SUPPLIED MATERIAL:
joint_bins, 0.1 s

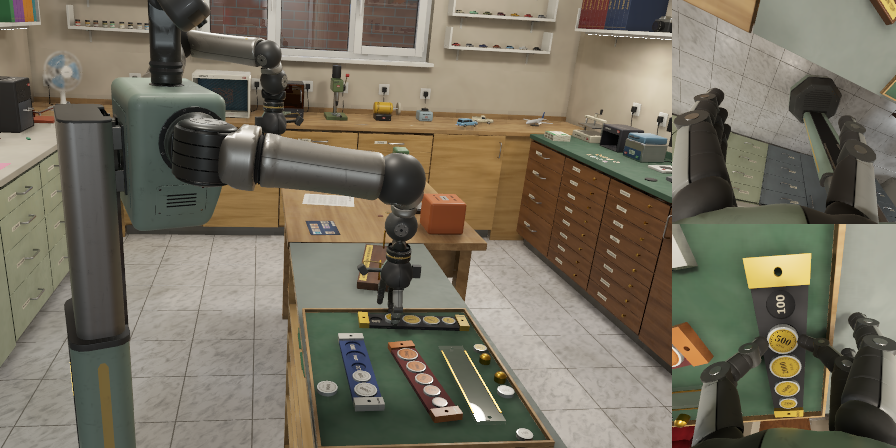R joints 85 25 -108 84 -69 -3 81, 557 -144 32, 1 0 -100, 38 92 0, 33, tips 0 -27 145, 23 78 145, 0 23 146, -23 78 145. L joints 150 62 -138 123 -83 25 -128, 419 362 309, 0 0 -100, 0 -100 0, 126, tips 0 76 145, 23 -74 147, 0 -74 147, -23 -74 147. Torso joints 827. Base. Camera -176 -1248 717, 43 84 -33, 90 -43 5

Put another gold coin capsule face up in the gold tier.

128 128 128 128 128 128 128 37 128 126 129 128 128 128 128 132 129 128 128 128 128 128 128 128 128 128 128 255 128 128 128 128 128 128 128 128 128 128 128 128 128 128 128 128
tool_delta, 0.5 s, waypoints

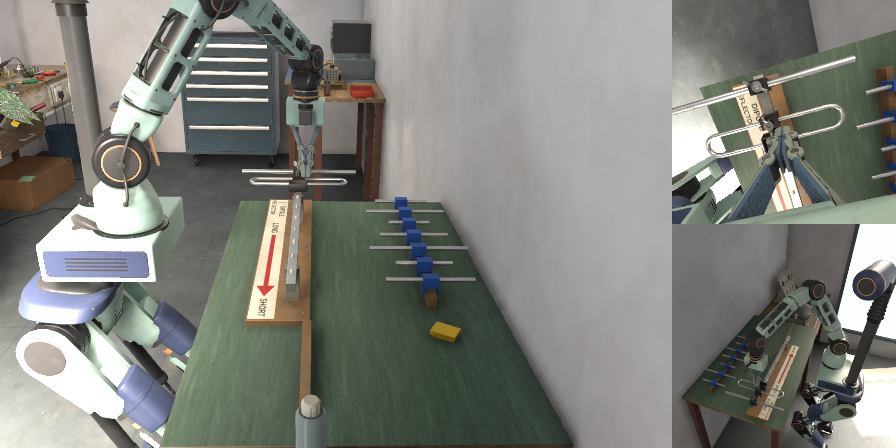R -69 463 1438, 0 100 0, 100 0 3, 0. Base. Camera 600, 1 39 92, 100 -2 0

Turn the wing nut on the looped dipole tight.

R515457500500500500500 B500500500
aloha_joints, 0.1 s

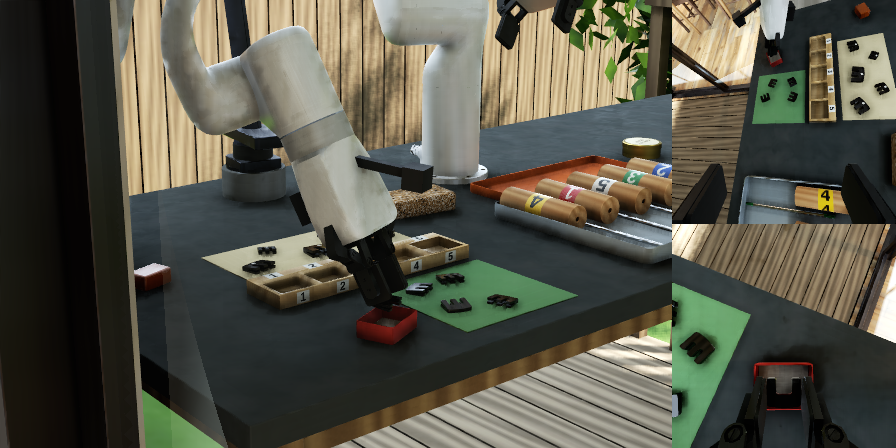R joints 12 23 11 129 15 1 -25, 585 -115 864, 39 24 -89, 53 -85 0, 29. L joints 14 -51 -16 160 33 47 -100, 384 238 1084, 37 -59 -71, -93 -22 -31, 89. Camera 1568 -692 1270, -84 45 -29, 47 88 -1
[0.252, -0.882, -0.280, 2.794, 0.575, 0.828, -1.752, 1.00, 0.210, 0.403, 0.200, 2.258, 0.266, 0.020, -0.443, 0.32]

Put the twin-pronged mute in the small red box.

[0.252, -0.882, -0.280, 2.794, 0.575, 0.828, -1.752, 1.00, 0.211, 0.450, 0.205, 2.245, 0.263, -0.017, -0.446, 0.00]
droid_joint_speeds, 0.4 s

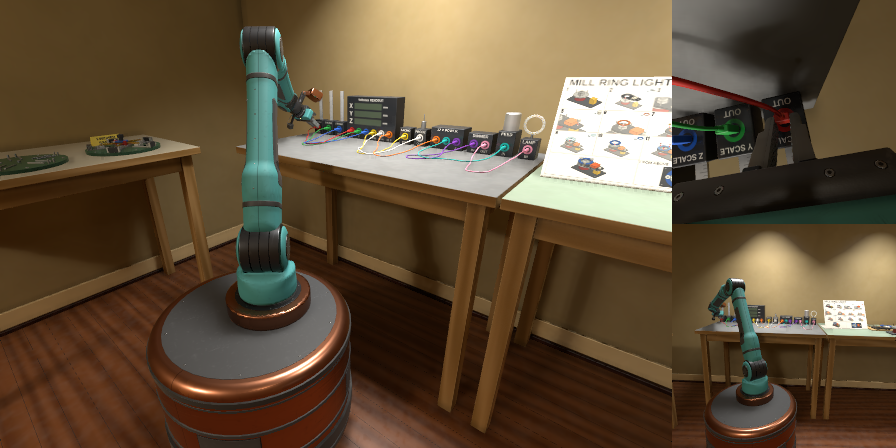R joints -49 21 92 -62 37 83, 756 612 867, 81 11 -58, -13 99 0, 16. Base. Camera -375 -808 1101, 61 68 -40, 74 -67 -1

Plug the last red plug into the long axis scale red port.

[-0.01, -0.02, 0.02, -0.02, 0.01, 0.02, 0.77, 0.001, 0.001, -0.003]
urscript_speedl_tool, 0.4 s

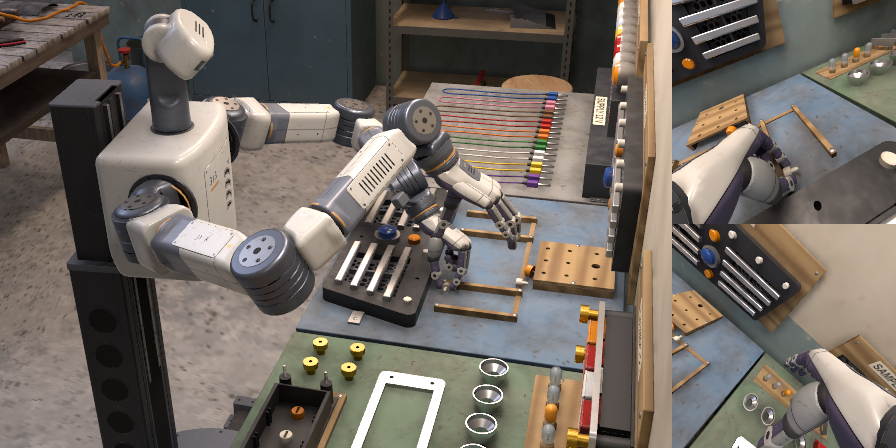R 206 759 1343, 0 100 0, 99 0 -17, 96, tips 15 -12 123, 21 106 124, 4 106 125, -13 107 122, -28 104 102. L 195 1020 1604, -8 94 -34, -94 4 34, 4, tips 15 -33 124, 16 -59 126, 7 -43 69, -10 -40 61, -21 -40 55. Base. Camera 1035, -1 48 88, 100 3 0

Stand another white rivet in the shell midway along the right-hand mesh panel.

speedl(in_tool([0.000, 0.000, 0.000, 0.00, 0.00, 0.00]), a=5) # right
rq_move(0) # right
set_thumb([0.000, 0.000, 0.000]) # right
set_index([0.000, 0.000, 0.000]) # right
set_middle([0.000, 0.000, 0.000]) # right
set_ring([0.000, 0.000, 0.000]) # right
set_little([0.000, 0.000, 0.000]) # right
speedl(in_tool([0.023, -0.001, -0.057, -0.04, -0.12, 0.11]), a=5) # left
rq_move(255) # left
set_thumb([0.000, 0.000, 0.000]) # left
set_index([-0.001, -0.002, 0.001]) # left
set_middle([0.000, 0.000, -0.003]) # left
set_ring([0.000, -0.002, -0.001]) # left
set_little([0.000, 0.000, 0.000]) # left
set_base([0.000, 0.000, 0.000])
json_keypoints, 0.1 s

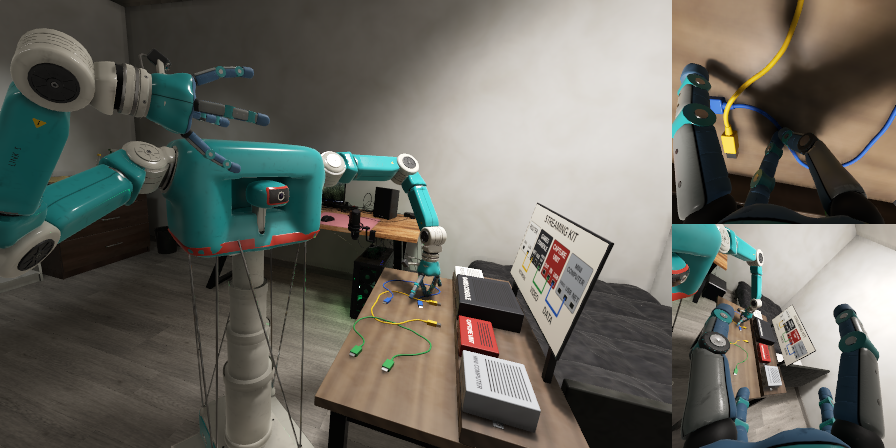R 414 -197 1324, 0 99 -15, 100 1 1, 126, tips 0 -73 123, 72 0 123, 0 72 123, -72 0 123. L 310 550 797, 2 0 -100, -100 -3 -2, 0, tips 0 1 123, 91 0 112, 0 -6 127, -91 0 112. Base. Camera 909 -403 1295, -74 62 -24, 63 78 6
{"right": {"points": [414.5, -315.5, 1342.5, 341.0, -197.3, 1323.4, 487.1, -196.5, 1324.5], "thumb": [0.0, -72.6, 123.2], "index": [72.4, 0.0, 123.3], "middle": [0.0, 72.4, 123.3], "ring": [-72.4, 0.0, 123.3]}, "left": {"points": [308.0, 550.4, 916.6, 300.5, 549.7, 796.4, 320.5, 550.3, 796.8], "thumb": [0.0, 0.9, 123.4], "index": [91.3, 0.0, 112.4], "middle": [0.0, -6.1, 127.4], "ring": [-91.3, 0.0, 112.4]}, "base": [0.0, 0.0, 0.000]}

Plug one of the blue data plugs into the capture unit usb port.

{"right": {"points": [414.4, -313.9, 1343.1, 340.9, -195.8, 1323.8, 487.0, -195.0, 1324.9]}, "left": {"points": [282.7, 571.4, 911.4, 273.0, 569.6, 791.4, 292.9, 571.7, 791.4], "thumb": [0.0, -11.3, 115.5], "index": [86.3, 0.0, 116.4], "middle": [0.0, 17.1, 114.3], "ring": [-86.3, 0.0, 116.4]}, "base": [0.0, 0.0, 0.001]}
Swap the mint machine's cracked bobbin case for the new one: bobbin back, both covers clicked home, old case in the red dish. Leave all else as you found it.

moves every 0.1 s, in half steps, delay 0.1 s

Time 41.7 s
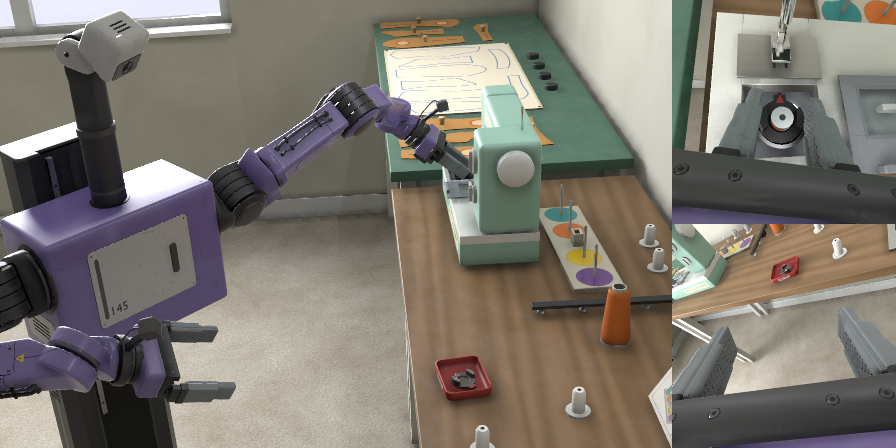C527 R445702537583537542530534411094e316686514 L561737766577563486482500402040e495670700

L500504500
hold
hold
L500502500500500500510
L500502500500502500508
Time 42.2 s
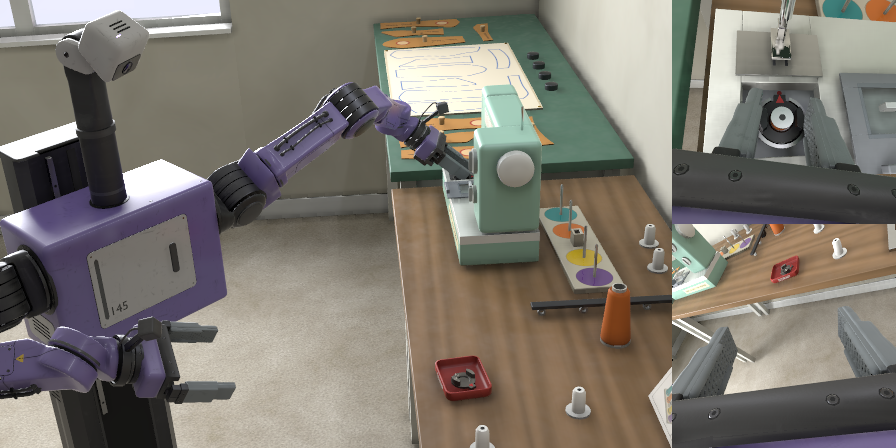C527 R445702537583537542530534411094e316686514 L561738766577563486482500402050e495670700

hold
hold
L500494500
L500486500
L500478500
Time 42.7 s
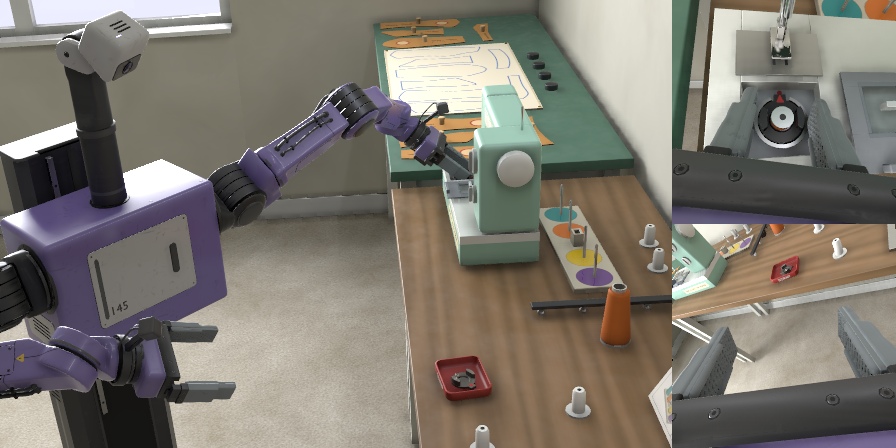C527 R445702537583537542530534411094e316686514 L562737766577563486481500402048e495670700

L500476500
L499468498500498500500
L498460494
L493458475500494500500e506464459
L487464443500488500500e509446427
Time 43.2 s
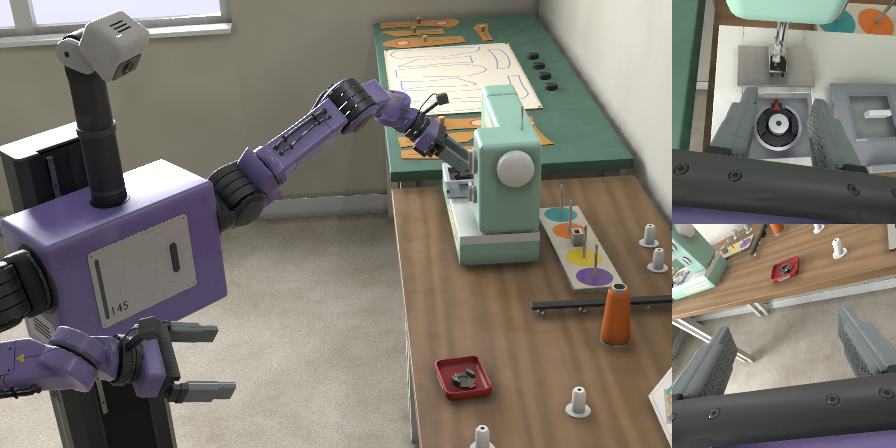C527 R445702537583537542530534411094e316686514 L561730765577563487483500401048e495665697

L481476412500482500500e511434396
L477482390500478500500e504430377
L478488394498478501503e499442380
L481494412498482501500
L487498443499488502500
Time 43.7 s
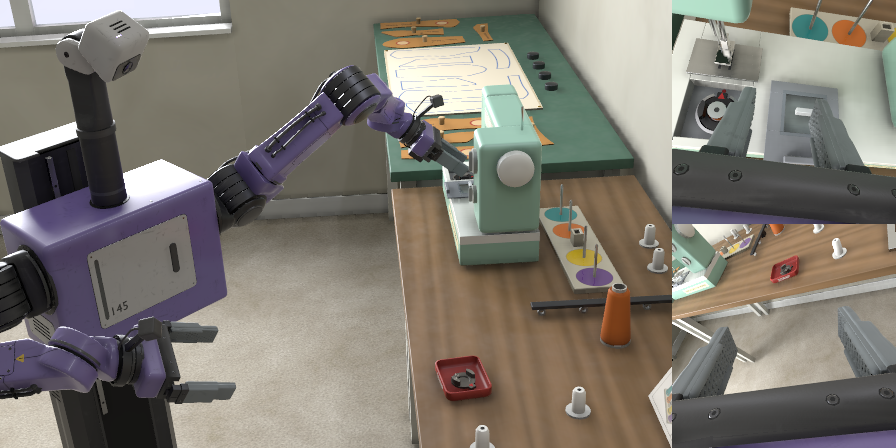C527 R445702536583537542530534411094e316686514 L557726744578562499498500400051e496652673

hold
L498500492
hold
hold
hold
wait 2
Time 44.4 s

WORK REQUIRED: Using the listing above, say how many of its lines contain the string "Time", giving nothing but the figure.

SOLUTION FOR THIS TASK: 6